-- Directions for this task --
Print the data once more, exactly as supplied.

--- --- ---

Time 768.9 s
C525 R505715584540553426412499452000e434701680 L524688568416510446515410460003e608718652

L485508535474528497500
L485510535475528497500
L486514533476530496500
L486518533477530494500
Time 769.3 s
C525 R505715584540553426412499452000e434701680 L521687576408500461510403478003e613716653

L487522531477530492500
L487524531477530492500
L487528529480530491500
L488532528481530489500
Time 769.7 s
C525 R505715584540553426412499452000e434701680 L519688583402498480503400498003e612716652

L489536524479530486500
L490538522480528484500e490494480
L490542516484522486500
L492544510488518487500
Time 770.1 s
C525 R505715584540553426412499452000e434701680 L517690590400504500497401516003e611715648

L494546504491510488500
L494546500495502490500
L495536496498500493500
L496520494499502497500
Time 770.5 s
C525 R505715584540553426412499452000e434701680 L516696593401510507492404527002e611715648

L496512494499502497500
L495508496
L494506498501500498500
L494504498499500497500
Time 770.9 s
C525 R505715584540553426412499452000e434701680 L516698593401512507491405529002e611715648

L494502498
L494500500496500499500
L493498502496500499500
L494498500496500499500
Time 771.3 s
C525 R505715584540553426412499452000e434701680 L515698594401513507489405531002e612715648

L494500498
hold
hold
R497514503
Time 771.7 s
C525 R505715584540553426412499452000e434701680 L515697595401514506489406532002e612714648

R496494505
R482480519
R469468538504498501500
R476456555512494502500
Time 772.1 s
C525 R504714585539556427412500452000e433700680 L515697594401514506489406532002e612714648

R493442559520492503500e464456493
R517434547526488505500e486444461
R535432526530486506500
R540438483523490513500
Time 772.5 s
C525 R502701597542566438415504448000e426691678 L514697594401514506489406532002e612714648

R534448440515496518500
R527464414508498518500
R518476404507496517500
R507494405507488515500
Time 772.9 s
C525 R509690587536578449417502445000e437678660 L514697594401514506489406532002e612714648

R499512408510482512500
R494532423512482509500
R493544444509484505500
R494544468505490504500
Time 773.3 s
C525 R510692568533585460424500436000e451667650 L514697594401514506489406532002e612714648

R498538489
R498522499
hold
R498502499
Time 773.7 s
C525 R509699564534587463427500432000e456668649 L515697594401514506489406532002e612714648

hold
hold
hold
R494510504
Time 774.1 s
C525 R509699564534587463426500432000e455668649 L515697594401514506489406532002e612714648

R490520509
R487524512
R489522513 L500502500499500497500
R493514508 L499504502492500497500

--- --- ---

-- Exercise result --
Time 768.9 s
C525 R505715584540553426412499452000e434701680 L524688568416510446515410460003e608718652

L485508535474528497500
L485510535475528497500
L486514533476530496500
L486518533477530494500
Time 769.3 s
C525 R505715584540553426412499452000e434701680 L521687576408500461510403478003e613716653

L487522531477530492500
L487524531477530492500
L487528529480530491500
L488532528481530489500
Time 769.7 s
C525 R505715584540553426412499452000e434701680 L519688583402498480503400498003e612716652

L489536524479530486500
L490538522480528484500e490494480
L490542516484522486500
L492544510488518487500
Time 770.1 s
C525 R505715584540553426412499452000e434701680 L517690590400504500497401516003e611715648

L494546504491510488500
L494546500495502490500
L495536496498500493500
L496520494499502497500
Time 770.5 s
C525 R505715584540553426412499452000e434701680 L516696593401510507492404527002e611715648

L496512494499502497500
L495508496
L494506498501500498500
L494504498499500497500
Time 770.9 s
C525 R505715584540553426412499452000e434701680 L516698593401512507491405529002e611715648

L494502498
L494500500496500499500
L493498502496500499500
L494498500496500499500
Time 771.3 s
C525 R505715584540553426412499452000e434701680 L515698594401513507489405531002e612715648

L494500498
hold
hold
R497514503
Time 771.7 s
C525 R505715584540553426412499452000e434701680 L515697595401514506489406532002e612714648

R496494505
R482480519
R469468538504498501500
R476456555512494502500
Time 772.1 s
C525 R504714585539556427412500452000e433700680 L515697594401514506489406532002e612714648

R493442559520492503500e464456493
R517434547526488505500e486444461
R535432526530486506500
R540438483523490513500
Time 772.5 s
C525 R502701597542566438415504448000e426691678 L514697594401514506489406532002e612714648

R534448440515496518500
R527464414508498518500
R518476404507496517500
R507494405507488515500
Time 772.9 s
C525 R509690587536578449417502445000e437678660 L514697594401514506489406532002e612714648

R499512408510482512500
R494532423512482509500
R493544444509484505500
R494544468505490504500
Time 773.3 s
C525 R510692568533585460424500436000e451667650 L514697594401514506489406532002e612714648

R498538489
R498522499
hold
R498502499
Time 773.7 s
C525 R509699564534587463427500432000e456668649 L515697594401514506489406532002e612714648

hold
hold
hold
R494510504
Time 774.1 s
C525 R509699564534587463426500432000e455668649 L515697594401514506489406532002e612714648

R490520509
R487524512
R489522513 L500502500499500497500
R493514508 L499504502492500497500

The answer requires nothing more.